2Co 10:5 derribando argumentos y toda altivez que se levanta contra el conocimiento de Dios, y llevando cautivo todo pensamiento a la obediencia a Cristo,
derribando (kathairountes): arrojar al suelo, demoler y derribar con fuerza.
argumentos (logismous): azonamiento, pensamiento (relacionado con logizomai, contar, tener en cuenta). La palabra sugiere la contemplación de acciones como un resultado del veredicto de la conciencia.

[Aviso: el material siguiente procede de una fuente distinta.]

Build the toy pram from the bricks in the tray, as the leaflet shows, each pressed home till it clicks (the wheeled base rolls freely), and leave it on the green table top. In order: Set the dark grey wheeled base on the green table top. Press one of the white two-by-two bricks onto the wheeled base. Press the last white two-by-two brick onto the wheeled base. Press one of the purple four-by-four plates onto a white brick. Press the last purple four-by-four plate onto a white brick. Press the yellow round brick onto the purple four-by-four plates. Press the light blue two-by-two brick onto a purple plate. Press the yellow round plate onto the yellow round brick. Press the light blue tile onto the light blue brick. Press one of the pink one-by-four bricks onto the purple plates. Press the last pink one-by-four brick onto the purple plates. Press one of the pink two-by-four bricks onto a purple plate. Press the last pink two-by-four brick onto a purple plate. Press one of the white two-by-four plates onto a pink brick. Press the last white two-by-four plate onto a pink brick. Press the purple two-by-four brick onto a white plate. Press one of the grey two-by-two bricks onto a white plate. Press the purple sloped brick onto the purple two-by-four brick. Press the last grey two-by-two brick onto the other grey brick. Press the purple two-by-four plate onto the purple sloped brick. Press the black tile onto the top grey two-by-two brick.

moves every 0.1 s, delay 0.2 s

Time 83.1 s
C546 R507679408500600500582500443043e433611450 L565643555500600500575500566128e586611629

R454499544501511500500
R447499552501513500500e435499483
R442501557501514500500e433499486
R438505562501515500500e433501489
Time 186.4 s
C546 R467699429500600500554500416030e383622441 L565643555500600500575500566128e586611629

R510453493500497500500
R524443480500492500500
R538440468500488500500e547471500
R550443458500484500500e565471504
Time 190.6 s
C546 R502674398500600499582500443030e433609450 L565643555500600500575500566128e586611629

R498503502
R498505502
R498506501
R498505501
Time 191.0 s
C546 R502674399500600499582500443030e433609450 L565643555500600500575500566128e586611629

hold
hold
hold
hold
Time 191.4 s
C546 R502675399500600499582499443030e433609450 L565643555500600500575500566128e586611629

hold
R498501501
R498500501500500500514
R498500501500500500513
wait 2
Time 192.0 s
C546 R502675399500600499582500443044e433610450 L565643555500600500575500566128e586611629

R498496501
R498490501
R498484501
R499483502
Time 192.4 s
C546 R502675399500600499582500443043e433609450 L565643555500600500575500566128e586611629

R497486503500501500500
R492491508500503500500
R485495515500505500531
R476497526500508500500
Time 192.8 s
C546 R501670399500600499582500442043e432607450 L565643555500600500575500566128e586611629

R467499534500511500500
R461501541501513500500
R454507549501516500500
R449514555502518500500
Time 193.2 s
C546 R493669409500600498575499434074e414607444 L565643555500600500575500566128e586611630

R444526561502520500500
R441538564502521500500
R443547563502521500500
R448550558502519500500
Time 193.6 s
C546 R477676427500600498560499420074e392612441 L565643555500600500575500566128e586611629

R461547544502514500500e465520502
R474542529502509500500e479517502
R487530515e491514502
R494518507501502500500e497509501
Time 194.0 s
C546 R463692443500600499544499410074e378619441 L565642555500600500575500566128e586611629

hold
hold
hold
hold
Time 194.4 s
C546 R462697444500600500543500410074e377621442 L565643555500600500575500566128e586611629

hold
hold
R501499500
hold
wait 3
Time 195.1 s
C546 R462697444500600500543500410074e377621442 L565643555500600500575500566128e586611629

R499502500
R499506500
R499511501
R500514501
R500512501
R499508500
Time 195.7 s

Hoy día mas que nunca las doctrinas fundamentales son atadas en los medios masivos de comunicación poniendo en duda la veracidad de la Palabra de Dios, sugiriendo perspectivas humas actuales tales como el humanismo y el relativismo como opción para formas los paradigmas de las personas.
Lastimosamente en la mayoría de los casos no se demanda razón de la esperanza que hay en nosotros, la cual responderíamos con mansedumbre y templanza. Mas bien los ataques son frontales, despiadadas y aun desleales contra la Palabra de Dios y contra Dios mismo. Cuando se llega a ese punto no queda otra cosa que responder al necio como se merece.
Puede fijarse en dureza con que Pablo trato a judaizantes diciéndoles «ojala se mutilasen los que os perturban», ven como en ese caso no hubo mansedumbre y templanza, mas una acción dura por que no había mas que hace contra las personas que atacaban la sana doctrina.
Nos compete a todos como hijos de Dios derribar argumentos y toda altivez que se levante contra el conocimiento de Dios.
Dios tiene la verdad, El es la verdad.
La validez es una propiedad que tienen los argumentos cuando las premisas implican la conclusión. Si la conclusión es una consecuencia lógica de las premisas, se dice que el argumento es deductivamente válido.
Jn 14:6 Jesús le dijo: Yo soy el camino, y la verdad, y la vida; nadie viene al Padre, sino por mí.
Defendamos la verdad, la Palabra de Dios nos llama a contender ardientemente por la fe (el conjunto de nuestras doctrinas).